Michelle Huneven’s new novel gets off to a great start. It’s one of those beginnings that suggests we’ll be haunted up to the last page with questions about the truth. As it relates to Huneven’s young protagonist, a history professor, that question would be: “What really happened to Patsy MacLemoore the night she suffered an alcoholic blackout and killed two people with her car?”
Patsy shouldn’t even have been driving, what with her license having been suspended. She’s a frequent blackout drinker, but nothing this horrific has happened before. Nevertheless, she’s the one found at the steering wheel of the car that killed two Jehovah’s Witnesses, a mother and her daughter.

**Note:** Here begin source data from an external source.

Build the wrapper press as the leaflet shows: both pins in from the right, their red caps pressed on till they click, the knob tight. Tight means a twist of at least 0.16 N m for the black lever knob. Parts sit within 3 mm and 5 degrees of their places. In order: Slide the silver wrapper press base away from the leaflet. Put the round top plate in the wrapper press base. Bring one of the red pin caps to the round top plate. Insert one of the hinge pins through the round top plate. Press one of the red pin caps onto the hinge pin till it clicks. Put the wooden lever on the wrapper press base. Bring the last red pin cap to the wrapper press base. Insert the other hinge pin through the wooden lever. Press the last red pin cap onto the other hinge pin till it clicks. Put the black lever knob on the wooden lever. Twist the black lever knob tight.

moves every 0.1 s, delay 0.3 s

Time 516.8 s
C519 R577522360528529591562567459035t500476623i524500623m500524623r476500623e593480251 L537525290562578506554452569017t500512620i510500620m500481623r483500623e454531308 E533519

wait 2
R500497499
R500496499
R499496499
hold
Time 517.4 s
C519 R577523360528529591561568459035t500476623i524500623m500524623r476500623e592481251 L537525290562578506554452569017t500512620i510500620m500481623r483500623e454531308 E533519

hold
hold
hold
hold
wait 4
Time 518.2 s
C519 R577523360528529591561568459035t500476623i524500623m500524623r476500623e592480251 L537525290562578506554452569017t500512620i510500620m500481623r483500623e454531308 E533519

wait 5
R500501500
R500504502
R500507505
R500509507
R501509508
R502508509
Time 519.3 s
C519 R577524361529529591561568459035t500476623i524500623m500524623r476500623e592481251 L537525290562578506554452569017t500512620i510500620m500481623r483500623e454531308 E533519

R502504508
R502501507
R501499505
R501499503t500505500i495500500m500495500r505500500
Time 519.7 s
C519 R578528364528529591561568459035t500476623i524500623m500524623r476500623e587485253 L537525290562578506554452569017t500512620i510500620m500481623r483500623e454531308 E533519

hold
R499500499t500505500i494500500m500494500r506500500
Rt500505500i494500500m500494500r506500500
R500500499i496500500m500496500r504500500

From here on we get a gentle story about how Patsy gets sober in prison, gets her old job back, discusses her guilt with a therapist and finds an older, fatherly man to marry. He’s rich, too, so she gets to live in a house with a to-die-for Southern California view. Meanwhile, the husband/father of the victims befriends Patsy, and she’s able to experience his forgiveness.
Occasionally, Patsy tells someone she doesn’t remember much about the accident or that night. Also, when she describes what the victims were wearing, she’s off by a designer mile. It’s a no-brainer to recognize these moments as hints of some shocker to come, only they’re not intense enough to haunt and the surprise takes too long to manifest. It’s also unimagined and so hits with a mild thud, far from what the dust jacket promises: “For the reader, it is an electrifying moment, a joyous, fall-off-the-couch-with-surprise moment.” (Not really.)
Despite this let-down, Blame is enjoyable to read; it’s successfully written with a faultless, engaging style. The choices Patsy makes for her resurrected, post-prison, sober life are meaningful. Also, Patsy is a companionable protagonist whose moments — even the moment — evoke a sense of comfortable normal as she learns to live guilt-ridden but content.
Blame is a finalist for the National Book Critics Circle Award for fiction to be announced March 11. It’s not the high-calibre fiction of Wolf Hall and American Salvage, among the contenders. It’s a decent enough story, but I’m baffled by its nomination.